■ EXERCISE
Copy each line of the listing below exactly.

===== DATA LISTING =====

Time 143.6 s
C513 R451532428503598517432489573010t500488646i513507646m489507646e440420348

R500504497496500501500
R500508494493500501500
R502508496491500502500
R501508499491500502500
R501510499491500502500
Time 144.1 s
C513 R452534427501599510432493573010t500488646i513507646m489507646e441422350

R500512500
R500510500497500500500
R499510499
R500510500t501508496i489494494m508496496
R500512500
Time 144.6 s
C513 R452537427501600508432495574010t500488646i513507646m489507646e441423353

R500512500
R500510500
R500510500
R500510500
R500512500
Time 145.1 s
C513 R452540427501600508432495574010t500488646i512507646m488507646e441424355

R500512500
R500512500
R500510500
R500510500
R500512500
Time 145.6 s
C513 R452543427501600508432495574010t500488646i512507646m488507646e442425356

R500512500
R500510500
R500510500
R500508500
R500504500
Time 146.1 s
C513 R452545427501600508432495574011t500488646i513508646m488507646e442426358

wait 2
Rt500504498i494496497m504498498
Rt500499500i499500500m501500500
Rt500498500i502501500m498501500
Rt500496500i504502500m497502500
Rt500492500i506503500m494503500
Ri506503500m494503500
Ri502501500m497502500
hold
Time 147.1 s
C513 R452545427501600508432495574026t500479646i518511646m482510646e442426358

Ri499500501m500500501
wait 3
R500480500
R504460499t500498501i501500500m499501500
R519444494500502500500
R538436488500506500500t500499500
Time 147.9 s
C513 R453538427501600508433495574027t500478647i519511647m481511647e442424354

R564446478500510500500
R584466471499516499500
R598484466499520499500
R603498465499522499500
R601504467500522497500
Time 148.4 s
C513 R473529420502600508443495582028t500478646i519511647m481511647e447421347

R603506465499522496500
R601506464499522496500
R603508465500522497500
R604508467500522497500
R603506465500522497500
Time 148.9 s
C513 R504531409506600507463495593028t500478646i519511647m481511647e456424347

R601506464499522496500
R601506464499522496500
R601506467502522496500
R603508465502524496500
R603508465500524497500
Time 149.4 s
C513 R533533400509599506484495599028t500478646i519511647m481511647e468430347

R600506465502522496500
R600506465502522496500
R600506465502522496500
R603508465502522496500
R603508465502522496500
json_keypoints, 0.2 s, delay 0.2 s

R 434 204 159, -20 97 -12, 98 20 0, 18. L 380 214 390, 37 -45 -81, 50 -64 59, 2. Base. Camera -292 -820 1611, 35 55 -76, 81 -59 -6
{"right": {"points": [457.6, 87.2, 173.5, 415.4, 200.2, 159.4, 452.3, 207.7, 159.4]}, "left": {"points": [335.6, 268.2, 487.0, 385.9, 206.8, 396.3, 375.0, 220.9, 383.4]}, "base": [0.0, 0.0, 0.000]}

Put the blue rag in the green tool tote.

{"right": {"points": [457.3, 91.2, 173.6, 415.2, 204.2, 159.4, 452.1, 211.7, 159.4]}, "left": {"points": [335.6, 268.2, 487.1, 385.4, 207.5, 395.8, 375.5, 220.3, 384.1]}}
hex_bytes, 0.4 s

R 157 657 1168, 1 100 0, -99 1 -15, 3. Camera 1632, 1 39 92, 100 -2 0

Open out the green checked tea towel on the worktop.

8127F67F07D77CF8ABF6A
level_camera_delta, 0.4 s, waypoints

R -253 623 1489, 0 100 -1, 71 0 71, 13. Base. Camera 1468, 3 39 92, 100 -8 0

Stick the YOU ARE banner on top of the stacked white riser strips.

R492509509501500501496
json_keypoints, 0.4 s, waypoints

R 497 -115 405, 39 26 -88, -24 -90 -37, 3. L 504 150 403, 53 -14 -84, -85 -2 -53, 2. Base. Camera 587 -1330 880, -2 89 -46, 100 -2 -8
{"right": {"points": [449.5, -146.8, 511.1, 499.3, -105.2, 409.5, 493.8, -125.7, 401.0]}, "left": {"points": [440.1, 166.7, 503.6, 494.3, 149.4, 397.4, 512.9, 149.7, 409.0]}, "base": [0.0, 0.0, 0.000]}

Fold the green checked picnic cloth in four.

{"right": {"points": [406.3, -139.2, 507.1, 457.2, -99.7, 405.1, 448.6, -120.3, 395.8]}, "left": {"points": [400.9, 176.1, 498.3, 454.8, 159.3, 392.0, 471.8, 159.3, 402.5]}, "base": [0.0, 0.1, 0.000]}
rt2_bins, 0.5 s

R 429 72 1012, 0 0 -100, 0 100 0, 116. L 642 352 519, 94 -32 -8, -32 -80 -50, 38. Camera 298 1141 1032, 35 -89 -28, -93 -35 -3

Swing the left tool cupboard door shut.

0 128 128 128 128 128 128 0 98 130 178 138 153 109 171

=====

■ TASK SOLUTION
Time 143.6 s
C513 R451532428503598517432489573010t500488646i513507646m489507646e440420348

R500504497496500501500
R500508494493500501500
R502508496491500502500
R501508499491500502500
R501510499491500502500
Time 144.1 s
C513 R452534427501599510432493573010t500488646i513507646m489507646e441422350

R500512500
R500510500497500500500
R499510499
R500510500t501508496i489494494m508496496
R500512500
Time 144.6 s
C513 R452537427501600508432495574010t500488646i513507646m489507646e441423353

R500512500
R500510500
R500510500
R500510500
R500512500
Time 145.1 s
C513 R452540427501600508432495574010t500488646i512507646m488507646e441424355

R500512500
R500512500
R500510500
R500510500
R500512500
Time 145.6 s
C513 R452543427501600508432495574010t500488646i512507646m488507646e442425356

R500512500
R500510500
R500510500
R500508500
R500504500
Time 146.1 s
C513 R452545427501600508432495574011t500488646i513508646m488507646e442426358

wait 2
Rt500504498i494496497m504498498
Rt500499500i499500500m501500500
Rt500498500i502501500m498501500
Rt500496500i504502500m497502500
Rt500492500i506503500m494503500
Ri506503500m494503500
Ri502501500m497502500
hold
Time 147.1 s
C513 R452545427501600508432495574026t500479646i518511646m482510646e442426358

Ri499500501m500500501
wait 3
R500480500
R504460499t500498501i501500500m499501500
R519444494500502500500
R538436488500506500500t500499500
Time 147.9 s
C513 R453538427501600508433495574027t500478647i519511647m481511647e442424354

R564446478500510500500
R584466471499516499500
R598484466499520499500
R603498465499522499500
R601504467500522497500
Time 148.4 s
C513 R473529420502600508443495582028t500478646i519511647m481511647e447421347

R603506465499522496500
R601506464499522496500
R603508465500522497500
R604508467500522497500
R603506465500522497500
Time 148.9 s
C513 R504531409506600507463495593028t500478646i519511647m481511647e456424347

R601506464499522496500
R601506464499522496500
R601506467502522496500
R603508465502524496500
R603508465500524497500
Time 149.4 s
C513 R533533400509599506484495599028t500478646i519511647m481511647e468430347

R600506465502522496500
R600506465502522496500
R600506465502522496500
R603508465502522496500
R603508465502522496500
json_keypoints, 0.2 s, delay 0.2 s

R 434 204 159, -20 97 -12, 98 20 0, 18. L 380 214 390, 37 -45 -81, 50 -64 59, 2. Base. Camera -292 -820 1611, 35 55 -76, 81 -59 -6
{"right": {"points": [457.6, 87.2, 173.5, 415.4, 200.2, 159.4, 452.3, 207.7, 159.4]}, "left": {"points": [335.6, 268.2, 487.0, 385.9, 206.8, 396.3, 375.0, 220.9, 383.4]}, "base": [0.0, 0.0, 0.000]}

Put the blue rag in the green tool tote.

{"right": {"points": [457.3, 91.2, 173.6, 415.2, 204.2, 159.4, 452.1, 211.7, 159.4]}, "left": {"points": [335.6, 268.2, 487.1, 385.4, 207.5, 395.8, 375.5, 220.3, 384.1]}}
hex_bytes, 0.4 s

R 157 657 1168, 1 100 0, -99 1 -15, 3. Camera 1632, 1 39 92, 100 -2 0

Open out the green checked tea towel on the worktop.

8127F67F07D77CF8ABF6A
level_camera_delta, 0.4 s, waypoints

R -253 623 1489, 0 100 -1, 71 0 71, 13. Base. Camera 1468, 3 39 92, 100 -8 0

Stick the YOU ARE banner on top of the stacked white riser strips.

R492509509501500501496
json_keypoints, 0.4 s, waypoints

R 497 -115 405, 39 26 -88, -24 -90 -37, 3. L 504 150 403, 53 -14 -84, -85 -2 -53, 2. Base. Camera 587 -1330 880, -2 89 -46, 100 -2 -8
{"right": {"points": [449.5, -146.8, 511.1, 499.3, -105.2, 409.5, 493.8, -125.7, 401.0]}, "left": {"points": [440.1, 166.7, 503.6, 494.3, 149.4, 397.4, 512.9, 149.7, 409.0]}, "base": [0.0, 0.0, 0.000]}

Fold the green checked picnic cloth in four.

{"right": {"points": [406.3, -139.2, 507.1, 457.2, -99.7, 405.1, 448.6, -120.3, 395.8]}, "left": {"points": [400.9, 176.1, 498.3, 454.8, 159.3, 392.0, 471.8, 159.3, 402.5]}, "base": [0.0, 0.1, 0.000]}
rt2_bins, 0.5 s

R 429 72 1012, 0 0 -100, 0 100 0, 116. L 642 352 519, 94 -32 -8, -32 -80 -50, 38. Camera 298 1141 1032, 35 -89 -28, -93 -35 -3

Swing the left tool cupboard door shut.

0 128 128 128 128 128 128 0 98 130 178 138 153 109 171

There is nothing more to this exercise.